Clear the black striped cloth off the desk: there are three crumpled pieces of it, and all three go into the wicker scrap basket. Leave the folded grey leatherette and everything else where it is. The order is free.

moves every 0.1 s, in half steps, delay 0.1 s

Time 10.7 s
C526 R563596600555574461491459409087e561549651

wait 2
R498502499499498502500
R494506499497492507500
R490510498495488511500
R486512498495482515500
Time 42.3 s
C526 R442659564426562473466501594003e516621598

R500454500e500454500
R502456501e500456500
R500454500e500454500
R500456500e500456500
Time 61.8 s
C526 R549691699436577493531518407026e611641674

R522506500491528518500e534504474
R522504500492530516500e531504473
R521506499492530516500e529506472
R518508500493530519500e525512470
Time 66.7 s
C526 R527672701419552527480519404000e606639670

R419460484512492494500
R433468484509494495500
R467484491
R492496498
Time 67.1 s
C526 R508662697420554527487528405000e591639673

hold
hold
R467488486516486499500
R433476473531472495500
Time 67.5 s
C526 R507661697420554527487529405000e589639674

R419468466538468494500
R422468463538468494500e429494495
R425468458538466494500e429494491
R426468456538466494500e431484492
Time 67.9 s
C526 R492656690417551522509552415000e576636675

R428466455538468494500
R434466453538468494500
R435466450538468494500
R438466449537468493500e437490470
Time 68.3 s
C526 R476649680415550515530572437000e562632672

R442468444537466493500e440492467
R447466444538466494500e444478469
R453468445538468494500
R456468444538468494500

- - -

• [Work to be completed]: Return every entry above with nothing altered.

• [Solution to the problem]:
Clear the black striped cloth off the desk: there are three crumpled pieces of it, and all three go into the wicker scrap basket. Leave the folded grey leatherette and everything else where it is. The order is free.

moves every 0.1 s, in half steps, delay 0.1 s

Time 10.7 s
C526 R563596600555574461491459409087e561549651

wait 2
R498502499499498502500
R494506499497492507500
R490510498495488511500
R486512498495482515500
Time 42.3 s
C526 R442659564426562473466501594003e516621598

R500454500e500454500
R502456501e500456500
R500454500e500454500
R500456500e500456500
Time 61.8 s
C526 R549691699436577493531518407026e611641674

R522506500491528518500e534504474
R522504500492530516500e531504473
R521506499492530516500e529506472
R518508500493530519500e525512470
Time 66.7 s
C526 R527672701419552527480519404000e606639670

R419460484512492494500
R433468484509494495500
R467484491
R492496498
Time 67.1 s
C526 R508662697420554527487528405000e591639673

hold
hold
R467488486516486499500
R433476473531472495500
Time 67.5 s
C526 R507661697420554527487529405000e589639674

R419468466538468494500
R422468463538468494500e429494495
R425468458538466494500e429494491
R426468456538466494500e431484492
Time 67.9 s
C526 R492656690417551522509552415000e576636675

R428466455538468494500
R434466453538468494500
R435466450538468494500
R438466449537468493500e437490470
Time 68.3 s
C526 R476649680415550515530572437000e562632672

R442468444537466493500e440492467
R447466444538466494500e444478469
R453468445538468494500
R456468444538468494500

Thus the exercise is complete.